Chen meletakkan cangkirnya, membalas uluran tangan gadis itu sebentar. “Panggil saja aku Chen, Haeun-ssi.”

“Kopimu enak,” kata Haeun dan Chen tahu gadis itu mencoba untuk berbasa-basi.

“Lucu sekali kau bisa bilang begitu, padahal selama ini kau hanya memesan coffee and cream.” Chen berujar, lalu tersenyum kecil.

Haeun terlihat salah tingkah, entah karena ucapan Chen sebelumnya atau senyuman yang tiba-tiba terlihat. Ia menunduk, agak tersipu.

“Aku hanya suka coffee and cream,” kilah Haeun.

“Kau tahu filosofi kopi krim yang biasa kau pesan?” tanya Chen, kemudian menjelaskan, “kopi krim adalah kopi espresso yang dicampur dengan cream.

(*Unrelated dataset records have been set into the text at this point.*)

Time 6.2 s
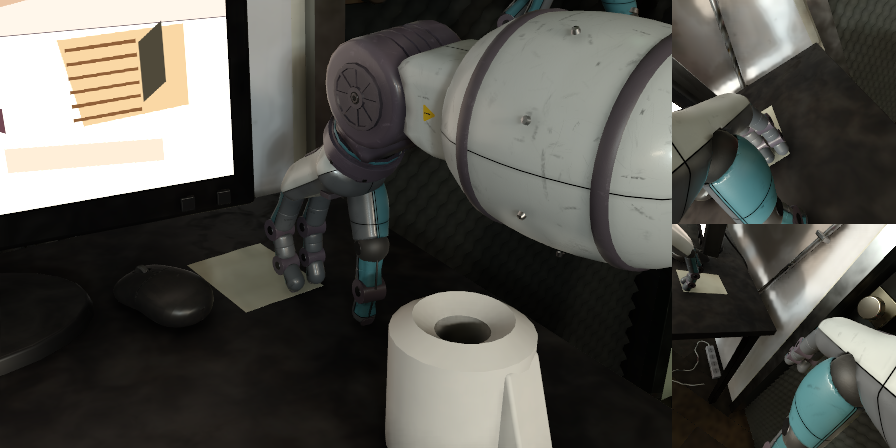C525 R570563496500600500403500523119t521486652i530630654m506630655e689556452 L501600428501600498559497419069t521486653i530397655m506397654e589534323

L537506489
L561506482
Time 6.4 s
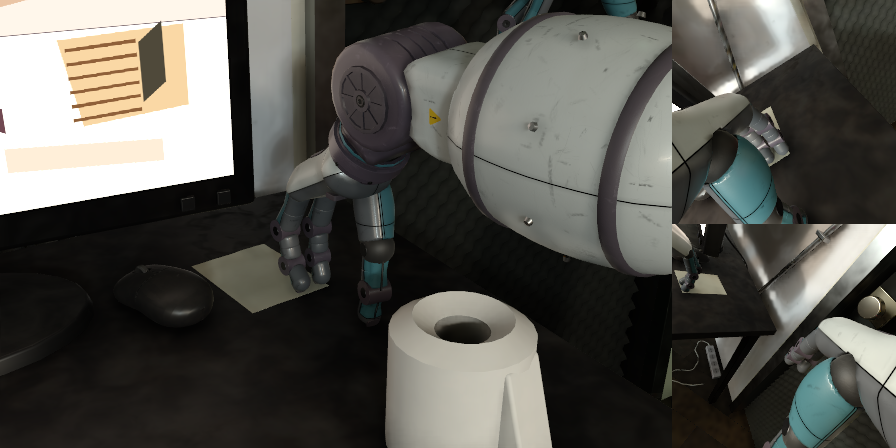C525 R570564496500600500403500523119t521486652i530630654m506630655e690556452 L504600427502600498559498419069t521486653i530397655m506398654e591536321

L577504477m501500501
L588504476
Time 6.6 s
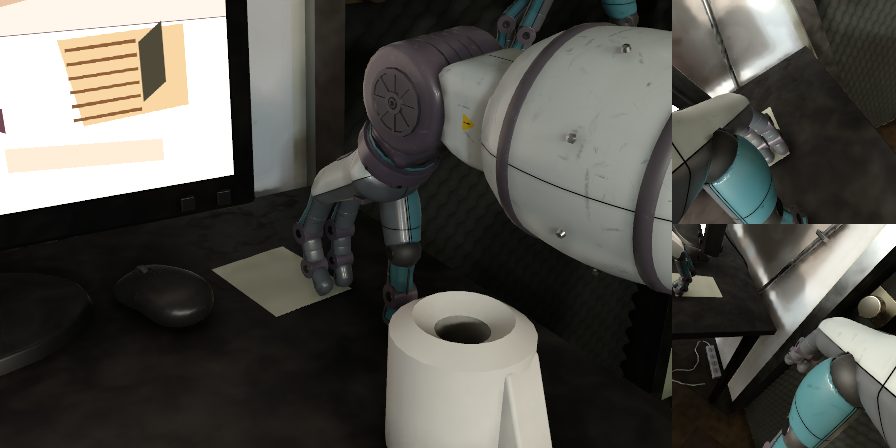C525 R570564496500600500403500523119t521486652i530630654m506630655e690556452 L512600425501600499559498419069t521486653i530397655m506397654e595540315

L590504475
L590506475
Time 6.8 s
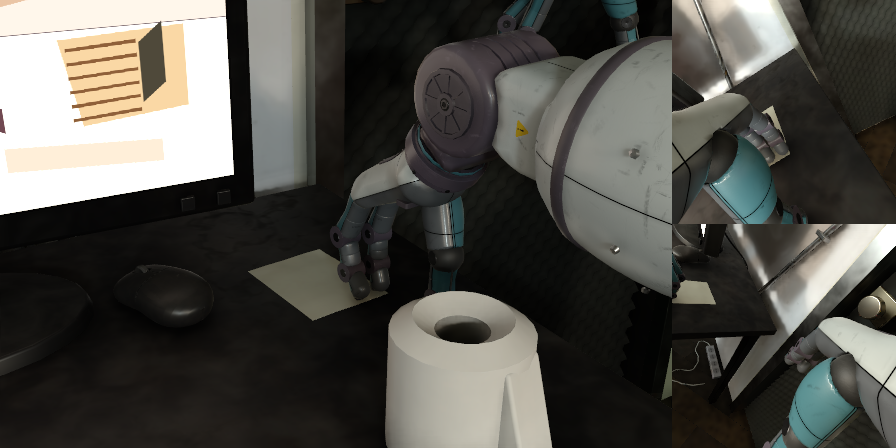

Mencampurkannya membuat cita rasa pahit kopi tersebut hilang menjadi manis. Ibaratnya, seseorang yang menutupi jati dirinya agar terlihat baik.”

Ekspresi wajah Haeun berubah tak nyaman.

“Apa aku benar?” tanya Chen dengan nada hati-hati.

“Iya.” Haeun menjawab dengan rikuh. “Rasanya aku kehilangan diriku sendiri demi beradaptasi dengan mereka.”

“Sebenarnya tidak ada yang salah dari beradaptasi,” ujar Chen, begitu tenang agar gadis di hadapannya tak tersinggung. “Semua orang melakukannya, dan menjadi pribadi yang berbeda seiring berjalannya waktu.”

“Menurutmu begitu?” Haeun bertanya karena tak yakin dengan ucapan lelaki itu. Kemudian, ia mulai mengeluh. “Kau tahu, aku sampai mengikuti selera musik dan film yang sama dengan mereka. Masih banyak juga hal lainnya.”

Chen mengangguk, lalu kembali menjelaskan, “Kalau kau tidak nyaman dengan perubahan itu, mengapa tidak berhenti? Kebanyakan, seorang yang beradaptasi merasa senang dengan peralihan diri mereka.”

“Sulit untuk tidak berteman dengan mereka. Hanya mereka yang mau menerimaku, karena itu aku tak berhenti,” ucap Haeun. Lalu, gadis itu mulai melanjutkan dengan getir, “Aku juga menyayangi mereka seperti saudaraku sendiri.”

“Bagaimana jika mencoba sebaliknya? Kau meminta mereka beradaptasi dengan dirimu. Ajak mereka mengenali dunia yang kau suka.” Chen berkata dengan begitu mudah, meskipun ia tahu itu adalah sesuatu yang sulit.

“Aku …”

“Itu berarti kau masih menyembunyikan dirimu dari mereka, Haeun-ssi. Aku khawatir, kelak kau akan kehilangan mereka.”

Chen melihat Haeun meremas kedua tangannya dengan gelisah. Ia tahu apa yang ia katakan benar, sehingga gadis itu tidak dapat menyangkal.

“Benarkah? Ketakutanku adalah jika mereka melihat siapa aku sebenarnya, mereka akan membenciku.” Haeun berkata getir.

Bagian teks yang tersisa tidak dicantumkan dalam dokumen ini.